6 – Aliás é curioso que o juiz Ralph Manhães tenha estipulado como honorários do advogado dativo a quantia de R$ 130 mil, fora de qualquer parâmetro praticado corriqueiramente na justiça brasileira. Mais estranho ainda é que o funcionário da 100ª Zona Eleitoral aceitou as alegações finais do advogado indicado pelo juiz, mesmo já havendo um novo advogado com procuração há mais de 5 dias.

7 – Tão surpreendente quanto a agilidade do advogado em produzir esta peça de defesa é o conteúdo e a forma como ela foi feita. Sendo ele meu advogado nomeado pelo juiz nunca me telefonou, o que é obrigatório pela lei brasileira. Imensos trechos da defesa foram copiados do Google, no caso da defesa apresentada pelo então ministro José Eduardo Cardozo á Presidente Dilma não teve o cuidado sequer de corrigir a pontuação. Uma vergonha.

8 – Mas não é só. O dr. Ralph Manhães impediu a perícia técnica dos computadores da prefeitura pelo perito contratado pela defesa, Ricardo Molina. Também não deixou que o meu depoimento fosse gravado, como manda a lei, alegando que o equipamento estava com defeito embora nos dias em que as testemunhas prestaram depoimento os aparelhos estivessem funcionando. Deve ter sido coincidência.

9 – Mesmo tendo voltado atrás após decisão da desembargadora Cristina Feijó, do TRE-RJ, para conceder diligências a serem cumpridas pela Prefeitura de Campos deu o prazo de apenas 24 horas, o que fez a prefeitura, mesmo comandada por um adversário político, informar através de ofício, que as informações podiam conter alguns equívocos devido à exiguidade de tempo para cumpri-las.

10 – De fato elas têm várias contradições. Duas muito importantes. Uma das testemunhas arroladas pelo MP não ganha próximo de R$ 4 mil, conforme afirmou o ofício dirigido ao juiz, e sim R$ 12 mil, como mostra a própria folha de pagamento da prefeitura.
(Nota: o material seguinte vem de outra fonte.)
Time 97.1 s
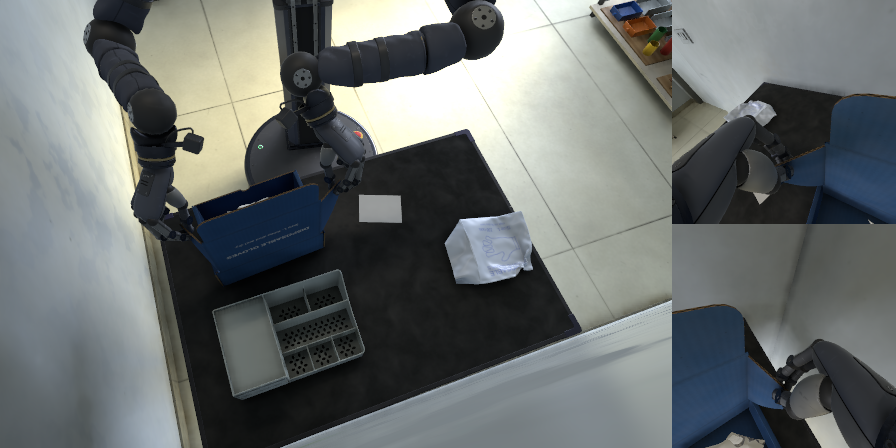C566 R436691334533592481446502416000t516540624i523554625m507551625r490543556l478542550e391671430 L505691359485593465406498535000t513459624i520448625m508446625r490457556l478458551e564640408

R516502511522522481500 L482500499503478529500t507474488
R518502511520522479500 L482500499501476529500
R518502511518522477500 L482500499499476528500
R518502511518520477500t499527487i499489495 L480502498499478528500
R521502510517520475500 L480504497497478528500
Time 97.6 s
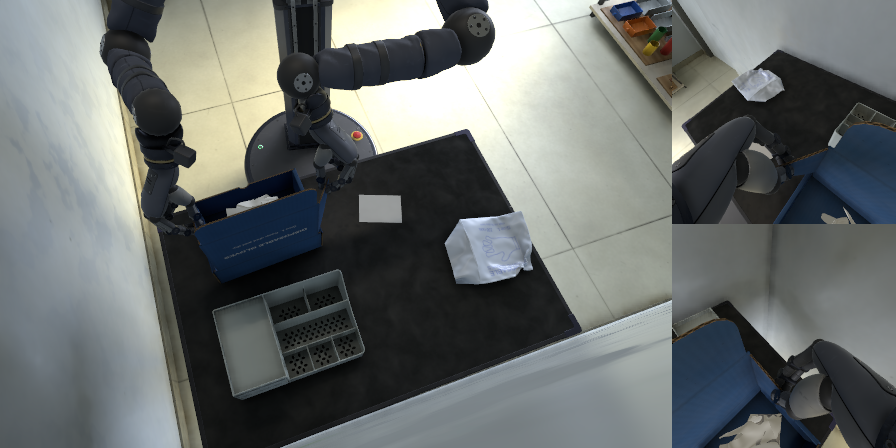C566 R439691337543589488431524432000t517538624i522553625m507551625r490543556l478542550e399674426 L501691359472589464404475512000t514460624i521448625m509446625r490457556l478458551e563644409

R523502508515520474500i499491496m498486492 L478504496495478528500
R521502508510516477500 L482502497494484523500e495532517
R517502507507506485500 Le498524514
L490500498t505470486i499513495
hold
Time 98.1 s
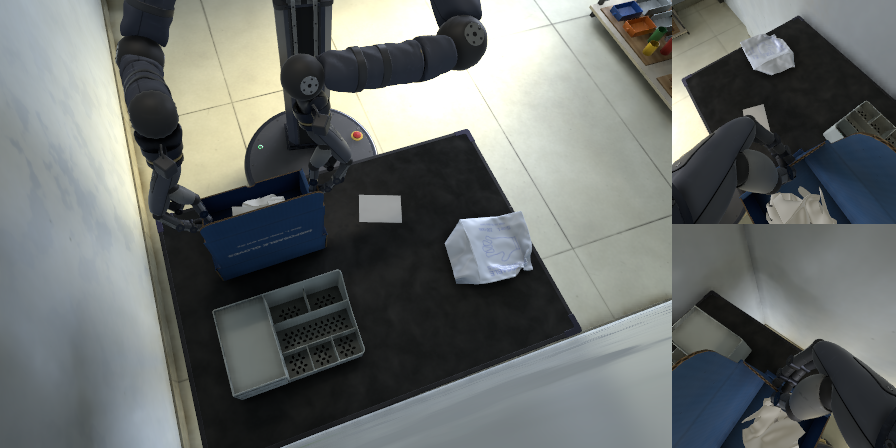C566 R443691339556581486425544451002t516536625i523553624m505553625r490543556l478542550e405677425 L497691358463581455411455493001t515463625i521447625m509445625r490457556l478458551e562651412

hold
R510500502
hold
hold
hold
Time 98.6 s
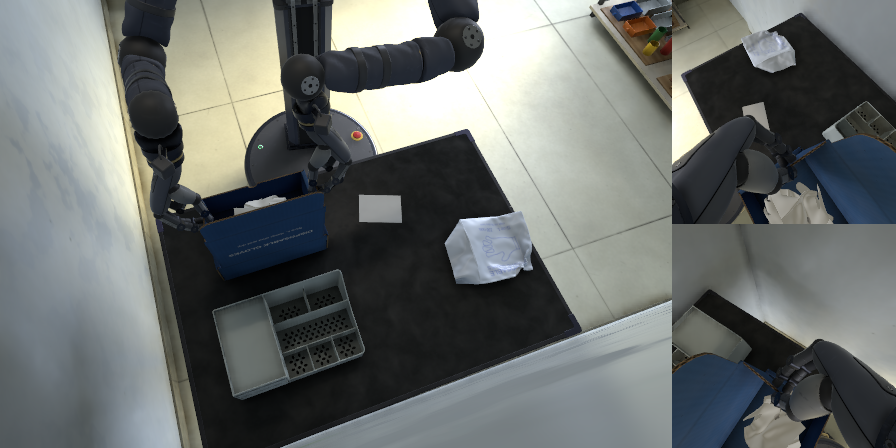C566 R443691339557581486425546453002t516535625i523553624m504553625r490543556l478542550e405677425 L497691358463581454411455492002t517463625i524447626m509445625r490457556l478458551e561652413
A outra, uma testemunha que mudou de depoimento após sofrer pressão do delegado Paulo Cassiano, não foi demitida pelo prefeito Rafael Diniz, como afirma o ofício da prefeitura, e sim admitida na mesma data do ofício da prefeitura,

11 – Teria dezenas de outras ilegalidades, irregularidades, arbitrariedade, desvios de finalidade, cometidos pelo juiz, o advogado e o promotor, mas são tantas que encheriam páginas e mais páginas com os desacertos dessas autoridades.

Atenção: Em minhas alegações finais apresentei um anexo onde relato a pressão que sofri por um intermediário do desembargador Luiz Zveiter para não protocolar a denúncia contra ele por recebimento de propina da Delta, junto à Procuradoria Geral da República. Embora tenha muito mais a falar sobre esse tema, preferi tratar dele no CNJ (Conselho Nacional de Justiça) para não envolver o nome de importantes autoridades da Justiça que podem estar sendo vítimas dos falastrões enviados pelo senhor Luiz Zveiter para coagir, ameaçar quem tenta denunciá-lo.

Finalizando lembro a atual situação das 4 autoridades diretas desse processo.

Promotor Leandro Manhães – Responde a procedimento criminal no MP Estadual.

Juiz Ralph Manhães – Responde a procedimento administrativo no CNJ.

Juiz Glaucenir Oliveira – Responde a procedimento administrativo-disciplinar no CNJ por ter autorizado uma transferência médica colocando em risco a vida do paciente (meu caso).

Delegado Paulo Cassiano – Responde na Corregedoria da Polícia Federal sobre vários procedimentos que adotou neste caso, como por exemplo, obtenção depoimentos à base de tortura psicológica, constrangimento de testemunhas, uso de seu telefone funcional par pedir votos ao candidato Rafael Diniz e outros.

Como afirmei há dias, Cabral continua dando ordens de dentro do presídio, aliás jornais e televisões do Rio mostraram isso. Pergunto: não seria hora de tirá-lo daqui para um presídio federal em outro estado? Da mesma maneira que enfrentei perseguições, humilhações, injustiças quando denunciei a corrupção do poder executivo, nunca tive dúvida que sofreria fortes represálias, como venho sofrendo, quando as denúncias avançassem para outros poderes.